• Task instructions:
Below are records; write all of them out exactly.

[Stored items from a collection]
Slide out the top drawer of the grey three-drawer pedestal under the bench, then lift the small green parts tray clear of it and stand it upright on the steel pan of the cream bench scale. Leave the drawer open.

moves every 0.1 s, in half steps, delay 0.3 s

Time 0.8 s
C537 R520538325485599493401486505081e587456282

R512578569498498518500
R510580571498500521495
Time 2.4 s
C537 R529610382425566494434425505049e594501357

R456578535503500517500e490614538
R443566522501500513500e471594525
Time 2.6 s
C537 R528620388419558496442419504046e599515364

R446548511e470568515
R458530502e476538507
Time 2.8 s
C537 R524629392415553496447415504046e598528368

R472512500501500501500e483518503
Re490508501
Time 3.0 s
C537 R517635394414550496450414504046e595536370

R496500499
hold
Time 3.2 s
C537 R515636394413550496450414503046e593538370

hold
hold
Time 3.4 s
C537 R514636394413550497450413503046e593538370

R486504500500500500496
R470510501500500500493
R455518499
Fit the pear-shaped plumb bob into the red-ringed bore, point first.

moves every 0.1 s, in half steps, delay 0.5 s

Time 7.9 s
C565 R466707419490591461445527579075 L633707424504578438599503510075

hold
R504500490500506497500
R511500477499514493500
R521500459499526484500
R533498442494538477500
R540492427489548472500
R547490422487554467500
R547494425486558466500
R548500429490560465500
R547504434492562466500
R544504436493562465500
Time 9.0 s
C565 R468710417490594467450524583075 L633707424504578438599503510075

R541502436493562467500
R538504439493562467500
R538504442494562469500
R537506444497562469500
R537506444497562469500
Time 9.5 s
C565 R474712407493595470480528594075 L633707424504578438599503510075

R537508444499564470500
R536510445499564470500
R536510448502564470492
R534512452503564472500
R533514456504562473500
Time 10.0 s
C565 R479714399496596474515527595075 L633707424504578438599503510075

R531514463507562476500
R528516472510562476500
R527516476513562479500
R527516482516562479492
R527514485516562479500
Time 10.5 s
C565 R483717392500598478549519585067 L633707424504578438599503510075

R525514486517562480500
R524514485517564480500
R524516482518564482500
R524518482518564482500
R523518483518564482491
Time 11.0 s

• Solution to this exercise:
Slide out the top drawer of the grey three-drawer pedestal under the bench, then lift the small green parts tray clear of it and stand it upright on the steel pan of the cream bench scale. Leave the drawer open.

moves every 0.1 s, in half steps, delay 0.3 s

Time 0.8 s
C537 R520538325485599493401486505081e587456282

R512578569498498518500
R510580571498500521495
Time 2.4 s
C537 R529610382425566494434425505049e594501357

R456578535503500517500e490614538
R443566522501500513500e471594525
Time 2.6 s
C537 R528620388419558496442419504046e599515364

R446548511e470568515
R458530502e476538507
Time 2.8 s
C537 R524629392415553496447415504046e598528368

R472512500501500501500e483518503
Re490508501
Time 3.0 s
C537 R517635394414550496450414504046e595536370

R496500499
hold
Time 3.2 s
C537 R515636394413550496450414503046e593538370

hold
hold
Time 3.4 s
C537 R514636394413550497450413503046e593538370

R486504500500500500496
R470510501500500500493
R455518499
Fit the pear-shaped plumb bob into the red-ringed bore, point first.

moves every 0.1 s, in half steps, delay 0.5 s

Time 7.9 s
C565 R466707419490591461445527579075 L633707424504578438599503510075

hold
R504500490500506497500
R511500477499514493500
R521500459499526484500
R533498442494538477500
R540492427489548472500
R547490422487554467500
R547494425486558466500
R548500429490560465500
R547504434492562466500
R544504436493562465500
Time 9.0 s
C565 R468710417490594467450524583075 L633707424504578438599503510075

R541502436493562467500
R538504439493562467500
R538504442494562469500
R537506444497562469500
R537506444497562469500
Time 9.5 s
C565 R474712407493595470480528594075 L633707424504578438599503510075

R537508444499564470500
R536510445499564470500
R536510448502564470492
R534512452503564472500
R533514456504562473500
Time 10.0 s
C565 R479714399496596474515527595075 L633707424504578438599503510075

R531514463507562476500
R528516472510562476500
R527516476513562479500
R527516482516562479492
R527514485516562479500
Time 10.5 s
C565 R483717392500598478549519585067 L633707424504578438599503510075

R525514486517562480500
R524514485517564480500
R524516482518564482500
R524518482518564482500
R523518483518564482491
Time 11.0 s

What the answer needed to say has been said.